Robert Lucas Chance (8 October 1782 – 7 March 1865), known as Lucas Chance, was an English glass merchant and manufacturer in Birmingham. He founded the company which became Chance Brothers.

==Family background==
Lucas Chance was the fifth child and eldest son of William Chance (a partner in Nailsea Glassworks) and Sarah Lucas (daughter of John Lucas).

==Working life==
Chance started work at his father's business in Birmingham at the age of 12, then started his own glass merchant business in London in 1815. This involved many trips to France where he formed alliances with French owners. In 1822 he purchased the British Crown Glass Company, following the death of the owner, Thomas Shutt, for £24,000. In 1828, after John Hartley's contract with the Nailsea Glassworks had expired, Lucas enticed Hartley to work as a manager. It was expected that John Hartley would become a manager, but he died in 1833 before this was formalised.

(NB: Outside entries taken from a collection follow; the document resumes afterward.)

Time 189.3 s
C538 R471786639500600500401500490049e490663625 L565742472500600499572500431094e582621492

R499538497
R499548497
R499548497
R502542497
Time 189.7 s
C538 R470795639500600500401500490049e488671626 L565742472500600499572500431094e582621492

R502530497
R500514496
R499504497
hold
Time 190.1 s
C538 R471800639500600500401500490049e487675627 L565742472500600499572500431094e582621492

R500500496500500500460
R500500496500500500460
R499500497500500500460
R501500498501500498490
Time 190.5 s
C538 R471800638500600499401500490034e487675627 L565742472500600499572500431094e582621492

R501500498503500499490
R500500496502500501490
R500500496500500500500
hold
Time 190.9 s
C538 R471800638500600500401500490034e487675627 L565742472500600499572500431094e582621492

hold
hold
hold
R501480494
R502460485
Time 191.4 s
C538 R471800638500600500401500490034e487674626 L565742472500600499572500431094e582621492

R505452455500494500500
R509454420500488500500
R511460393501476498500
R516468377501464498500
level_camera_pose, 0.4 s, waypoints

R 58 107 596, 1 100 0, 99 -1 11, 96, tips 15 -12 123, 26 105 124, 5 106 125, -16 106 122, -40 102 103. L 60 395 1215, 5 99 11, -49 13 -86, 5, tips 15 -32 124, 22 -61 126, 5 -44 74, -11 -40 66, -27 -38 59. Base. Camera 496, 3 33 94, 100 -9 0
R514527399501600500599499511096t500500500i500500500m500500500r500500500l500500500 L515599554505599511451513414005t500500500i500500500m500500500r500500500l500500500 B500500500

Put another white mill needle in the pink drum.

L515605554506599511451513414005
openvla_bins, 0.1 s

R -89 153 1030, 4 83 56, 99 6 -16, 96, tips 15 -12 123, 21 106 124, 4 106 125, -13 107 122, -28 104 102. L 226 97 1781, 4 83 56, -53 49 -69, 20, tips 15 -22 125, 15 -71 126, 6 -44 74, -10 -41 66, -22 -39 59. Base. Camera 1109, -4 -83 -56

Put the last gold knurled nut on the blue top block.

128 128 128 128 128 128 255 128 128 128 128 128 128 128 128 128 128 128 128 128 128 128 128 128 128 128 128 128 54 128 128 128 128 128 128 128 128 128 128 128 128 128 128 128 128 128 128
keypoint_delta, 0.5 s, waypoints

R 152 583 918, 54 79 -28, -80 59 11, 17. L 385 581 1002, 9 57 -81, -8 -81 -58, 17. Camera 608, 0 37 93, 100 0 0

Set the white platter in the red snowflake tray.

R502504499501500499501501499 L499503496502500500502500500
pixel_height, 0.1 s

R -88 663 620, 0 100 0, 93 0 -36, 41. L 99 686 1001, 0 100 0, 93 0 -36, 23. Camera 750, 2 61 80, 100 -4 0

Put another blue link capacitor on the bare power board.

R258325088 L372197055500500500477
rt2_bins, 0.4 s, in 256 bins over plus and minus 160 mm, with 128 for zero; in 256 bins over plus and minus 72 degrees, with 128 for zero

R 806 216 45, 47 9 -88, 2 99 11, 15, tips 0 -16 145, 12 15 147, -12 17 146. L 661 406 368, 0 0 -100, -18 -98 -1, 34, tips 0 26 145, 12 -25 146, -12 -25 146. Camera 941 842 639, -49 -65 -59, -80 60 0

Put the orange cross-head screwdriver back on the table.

After experiencing financial difficulties in 1832, Lucas was then saved by his brother, William, who also became a partner, temporarily taking over the lease. The partnership with Hartley's sons, James and John Jnr, in 1834 was dissolved in 1836 due to many differences of opinion and the business was then named Chance Brothers & Company.

During his time in London with his glass merchant business, he formed an acquaintance with Georges Bontemps, a leading director of a glassworks in France, who would later assist at Chance Brothers following his exile from France in 1848. Chance was instrumental in introducing the method of sheet glass production for making flat glass for (primarily) windows. This would eventually supersede the previous working method of crown glass. He was also one of the great exponents of removing the crippling excise duty and the Window Tax. Following these actions, the glass trade in England started to flourish.

In 1851, Chance Brothers supplied the glass to glaze the Crystal Palace, which was probably partly due to Chance's previous links with Joseph Paxton, the architect, when supplying glass for the greenhouses at Chatsworth House.

The two brothers were noted as being very philanthropic, founding a school (1845), a library and a church, all primarily for the workforce. Lucas Chance died in 1865, and was buried in Key Hill Cemetery, Birmingham.